It was one of those nights when even Jeff Lynne would have been happy to pay for a ticket.

After 15 years, Jeff called time on the Electric Light Orchestra in 1986. But his fellow symphonic rockers wanted to carry on, and the group has continued in different guises ever since.

On Thursday night they returned to the New Theatre in Oxford after a two-year absence, and a big crowd turned up to see the musicians, who are now forced to called themselves The Orchestra.

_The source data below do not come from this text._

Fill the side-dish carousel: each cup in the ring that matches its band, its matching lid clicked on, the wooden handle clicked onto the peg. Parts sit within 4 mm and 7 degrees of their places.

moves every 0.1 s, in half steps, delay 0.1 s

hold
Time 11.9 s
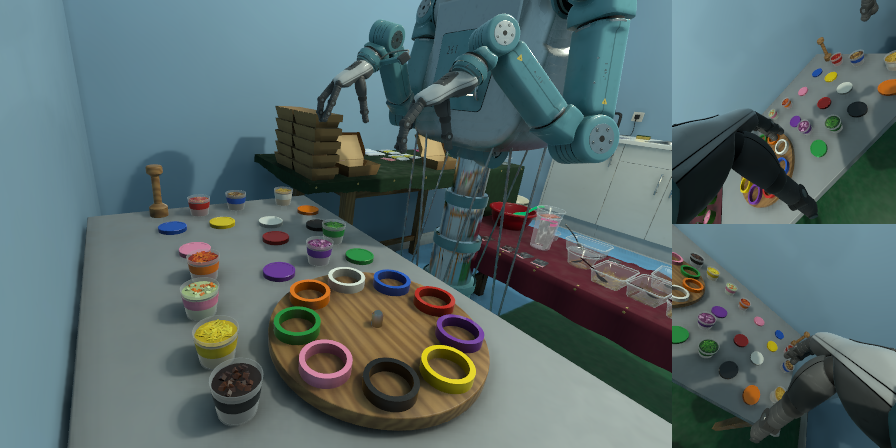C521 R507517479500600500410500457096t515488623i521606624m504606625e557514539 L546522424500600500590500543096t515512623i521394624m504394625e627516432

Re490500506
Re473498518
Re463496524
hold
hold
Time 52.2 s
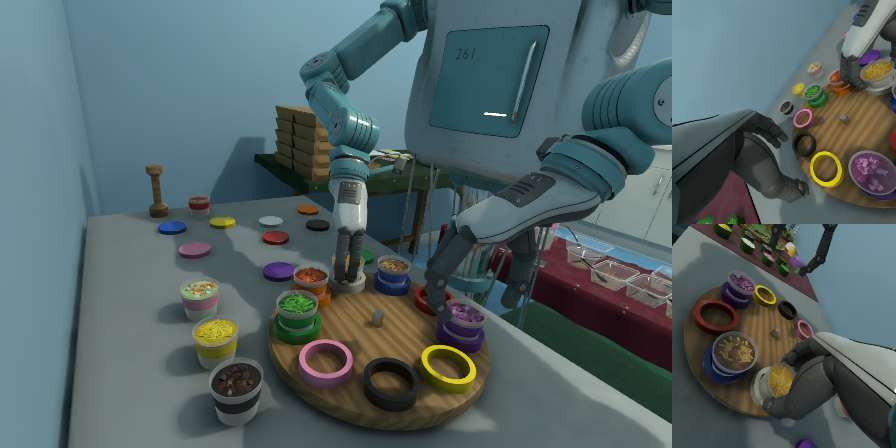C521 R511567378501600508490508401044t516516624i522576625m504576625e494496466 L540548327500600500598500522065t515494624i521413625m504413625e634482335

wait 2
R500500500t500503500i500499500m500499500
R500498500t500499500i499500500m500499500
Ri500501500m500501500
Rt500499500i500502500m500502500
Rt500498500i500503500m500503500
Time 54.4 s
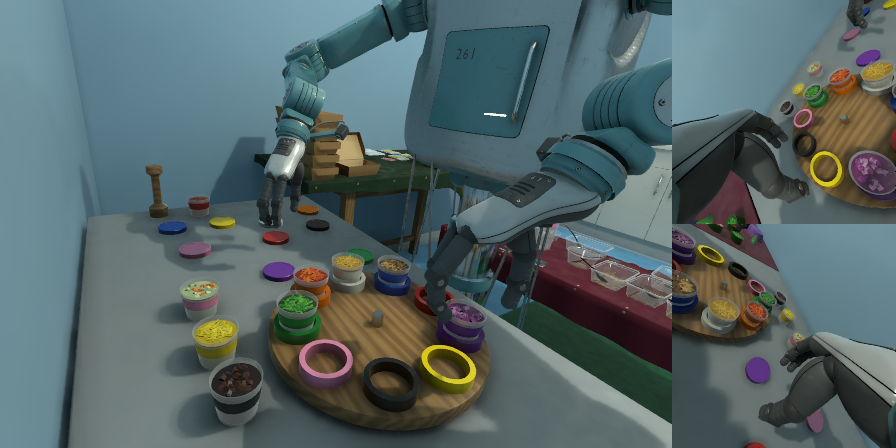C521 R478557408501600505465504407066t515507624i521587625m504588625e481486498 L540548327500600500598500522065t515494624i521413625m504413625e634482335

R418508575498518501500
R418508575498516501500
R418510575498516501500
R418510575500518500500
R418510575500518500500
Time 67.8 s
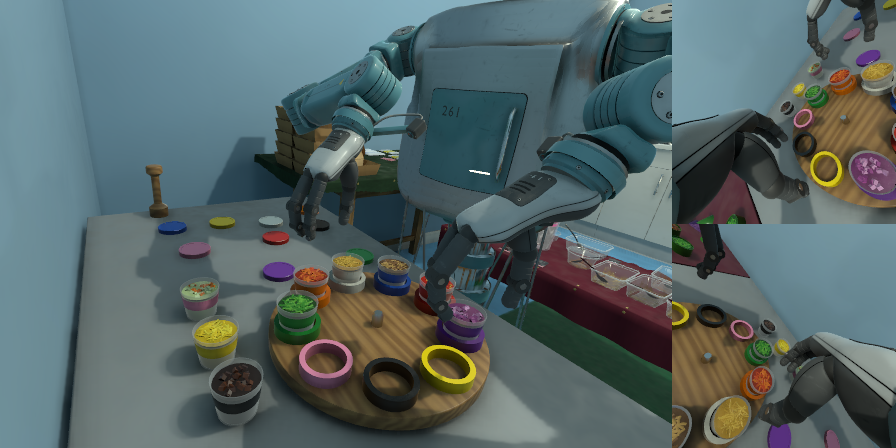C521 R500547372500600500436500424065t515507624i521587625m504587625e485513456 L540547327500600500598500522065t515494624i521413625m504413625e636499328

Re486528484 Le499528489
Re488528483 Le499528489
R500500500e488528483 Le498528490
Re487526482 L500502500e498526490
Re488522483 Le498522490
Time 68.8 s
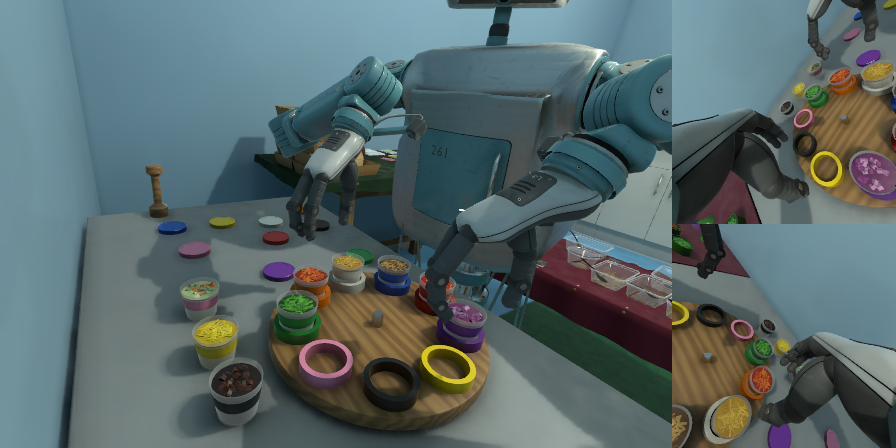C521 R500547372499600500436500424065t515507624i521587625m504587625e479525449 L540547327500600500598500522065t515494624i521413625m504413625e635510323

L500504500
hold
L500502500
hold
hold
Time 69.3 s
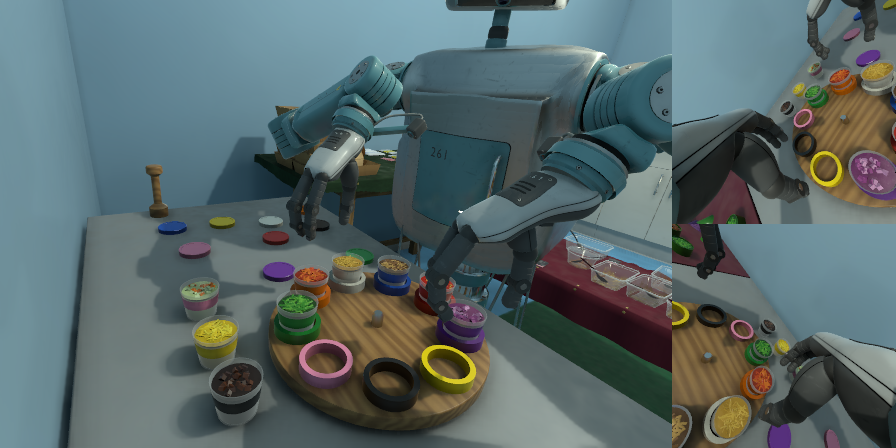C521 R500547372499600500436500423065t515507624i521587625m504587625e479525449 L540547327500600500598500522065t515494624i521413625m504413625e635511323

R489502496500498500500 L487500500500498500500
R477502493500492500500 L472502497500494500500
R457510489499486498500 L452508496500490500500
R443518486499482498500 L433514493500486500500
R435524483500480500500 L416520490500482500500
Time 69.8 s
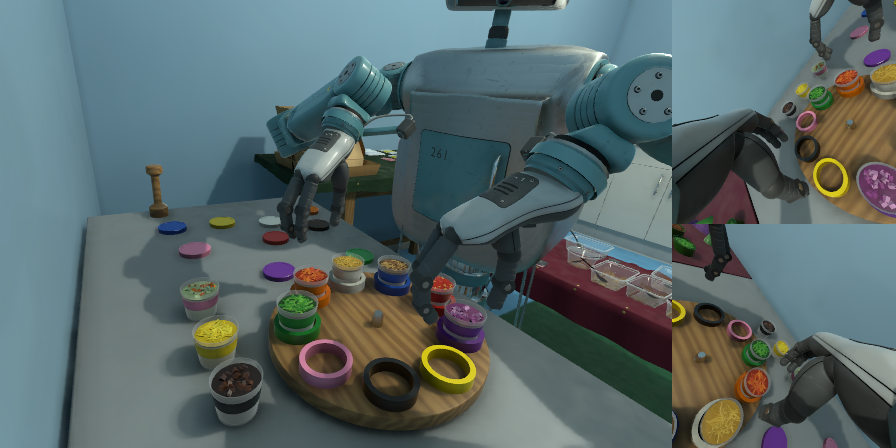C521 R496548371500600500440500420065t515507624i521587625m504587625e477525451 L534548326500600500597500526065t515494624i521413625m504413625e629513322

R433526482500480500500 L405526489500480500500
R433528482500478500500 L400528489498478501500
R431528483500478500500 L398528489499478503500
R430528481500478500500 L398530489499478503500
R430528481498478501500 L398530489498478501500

For legal reasons, of course.

I'm delighted to report that the band was as tight as Jeff's perm in the old days.

They had dispensed with the stage show featuring a giant fibreglass spaceship, relying instead on the backdrop of a number of different videos.

But the lack of any elaborate stage set didn't matter because the hits sounded just as good as the studio versions, if not better.

New technology has enabled the orchestra to replicate those synth sounds very accurately, and the violin pyrotechnics provided by Mik Kaminsky were a real highlight.

All the big hits were played — Sweet Talking Woman, Mr Blue Sky, Horace Wimp, Hold on Tight and Last Train to London.

And the audience — ranging from teenage kids to their grandparents — was up on its feet for one of the last numbers Don't Bring Me Down.

Members of the Orchestra were keen to demonstrate their musical versatility by introducing one or two covers to the set, including Getting Better and Twist n' Shout by the Beatles.

But on the whole, they gave the ELO faithful what they wanted, and I would love to be singing Telephone Line with them when they are next in town.